However, it might just be that being final turned FileLogger into a Value class.
Note: I know, copying a logger seems weird...
There's nothing inherently wrong in being able to copy a polymorphic class. The problem is being able to copy a non-leaf class. Object slicing will get you.
A good rule of thumb to follow is never derive from a concrete class. This way, non-leaf classes are automatically non-instantiable and thus non-copyable. It won't hurt to disable assignment in them though, just to be on the safe side.
Of course nothing is wrong with copying an object via a virtual function. This kind of copying is safe.
Polymorphic classes are normally not "value-classes" but it does happen. std::stringstream comes to mind. It'not copyable, but it is movable (in C++11) and moving is no different from copying with regard to slicing.

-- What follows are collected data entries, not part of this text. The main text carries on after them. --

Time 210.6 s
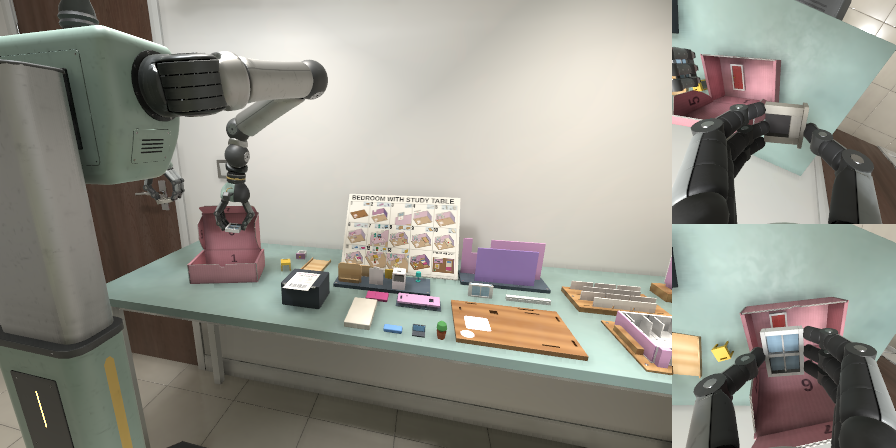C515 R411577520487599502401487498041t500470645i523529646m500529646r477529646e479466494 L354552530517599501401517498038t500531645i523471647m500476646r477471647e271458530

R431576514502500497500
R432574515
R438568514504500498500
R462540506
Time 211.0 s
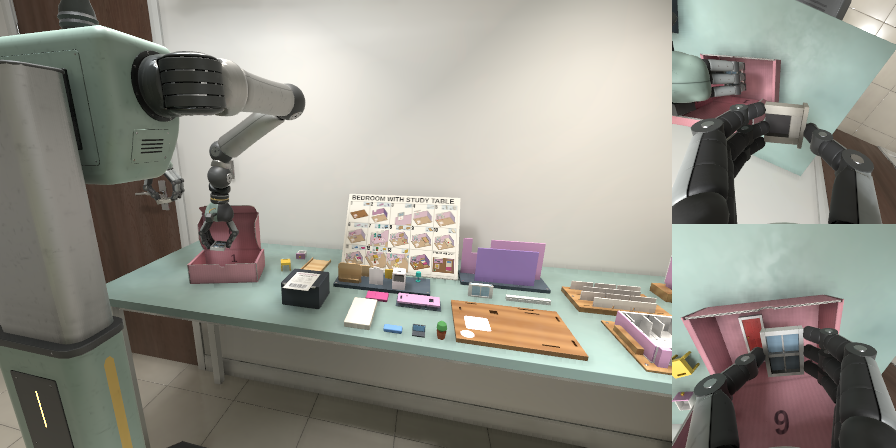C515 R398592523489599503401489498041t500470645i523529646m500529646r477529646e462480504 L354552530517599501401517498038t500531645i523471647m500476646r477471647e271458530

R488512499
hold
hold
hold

Virtual dispatch happens a runtime. The only reason one should want it is when the actual, dynamic type of an object cannot be known until runtime. If you already knew the desired dynamic type when writing the program, you could use different, non-virtual techniques (such as templates, or non-polymorphic inheritance) to structure your code.

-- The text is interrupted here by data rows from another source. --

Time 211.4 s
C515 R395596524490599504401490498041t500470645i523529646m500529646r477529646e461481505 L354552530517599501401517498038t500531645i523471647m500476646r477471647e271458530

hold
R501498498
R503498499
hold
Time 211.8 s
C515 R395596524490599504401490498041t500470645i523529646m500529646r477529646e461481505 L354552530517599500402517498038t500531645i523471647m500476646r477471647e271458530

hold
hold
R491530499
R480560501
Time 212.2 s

A good example for the need for runtime typing is parsing I/O messages, or handling events – any kind of situation where one way or another you'll either have some sort of big switch table to pick the correct concrete type, or you write your own registration-and-dispatch system, which basically reinvents polymorphism, or you just use virtual dispatch.
(Let me interject a warning: Many people misuse virtual functions to solve problems that don't need them, because they're not dynamic. Beware, and be critical of what you see.)

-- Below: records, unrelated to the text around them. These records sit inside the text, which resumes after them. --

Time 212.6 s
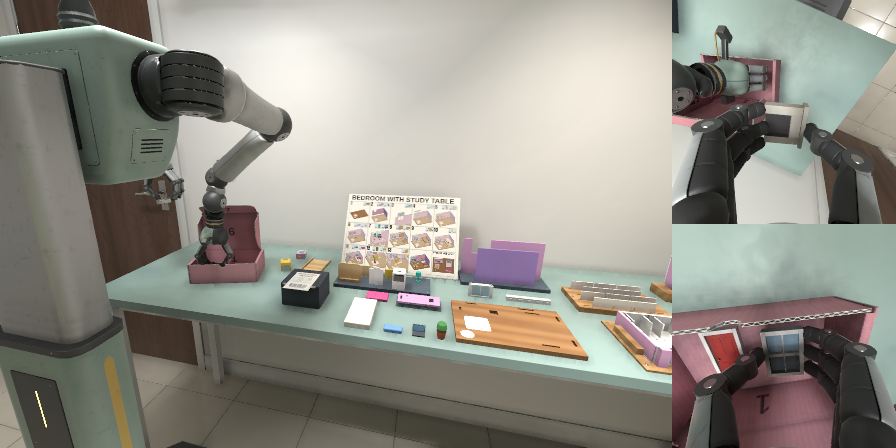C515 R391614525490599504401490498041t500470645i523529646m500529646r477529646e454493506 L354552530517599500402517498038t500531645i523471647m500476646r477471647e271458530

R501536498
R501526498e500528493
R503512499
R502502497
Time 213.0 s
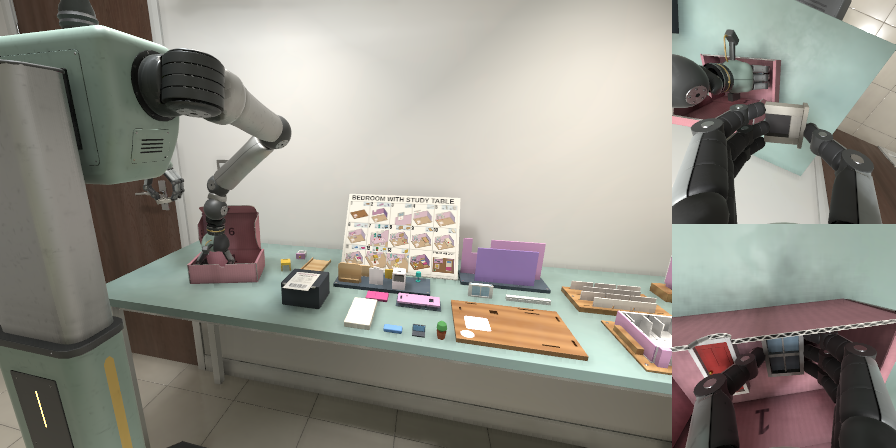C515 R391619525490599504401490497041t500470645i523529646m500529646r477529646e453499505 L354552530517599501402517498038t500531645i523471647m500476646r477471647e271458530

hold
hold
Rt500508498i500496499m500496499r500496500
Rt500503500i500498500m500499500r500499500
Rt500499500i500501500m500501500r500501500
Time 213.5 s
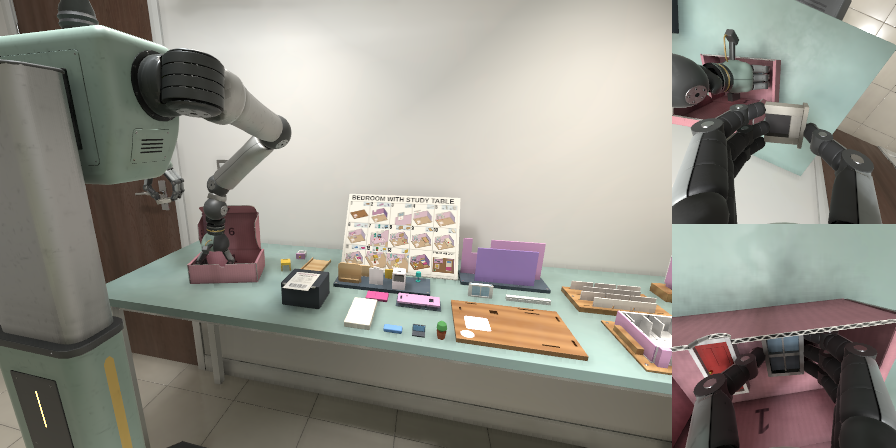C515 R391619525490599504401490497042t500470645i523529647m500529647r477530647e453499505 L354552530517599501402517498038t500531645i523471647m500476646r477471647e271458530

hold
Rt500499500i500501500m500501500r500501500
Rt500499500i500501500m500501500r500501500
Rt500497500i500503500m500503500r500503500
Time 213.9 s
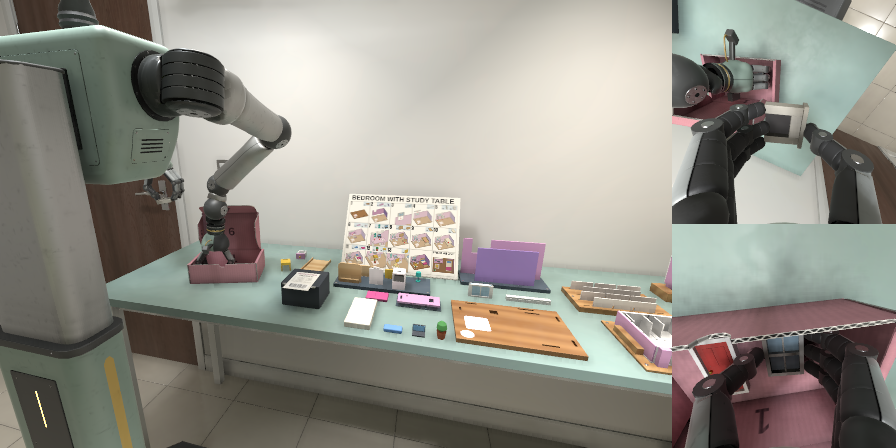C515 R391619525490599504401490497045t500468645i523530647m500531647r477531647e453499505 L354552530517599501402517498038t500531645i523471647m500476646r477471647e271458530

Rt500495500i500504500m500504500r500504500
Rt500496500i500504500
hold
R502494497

With this said, it's now clear that your code will be dealing mostly with the polymorphic base classes, e.g. in function interfaces or in containers. So let's rephrase the question: Should such a base class be copyable? Well, since you never have actual, most-derived base objects (i.e. the base class is essentially abstract), this isn't really an issue, and there's no need for this. You've already mentioned the "clone" idiom, which is the appropriate analogue of copying in a polymorphic.
Now, the "clone" function is necessarily implemented in every leaf class, and it necessarily requires copying of the leaf classes. So yes, every leaf class in a clonable hierarchy is a class with virtual functions and a copy constructor. And since the copy constructor of a derived class needs to copy its base subobjects, all the bases need to be copyable, too.
So, now I believe we've distilled the problem down to two possible cases: Either everything in your class hierarchy is completely uncopyable, or your hierarchy supports cloning, and thus by necessity every class in it is copyable.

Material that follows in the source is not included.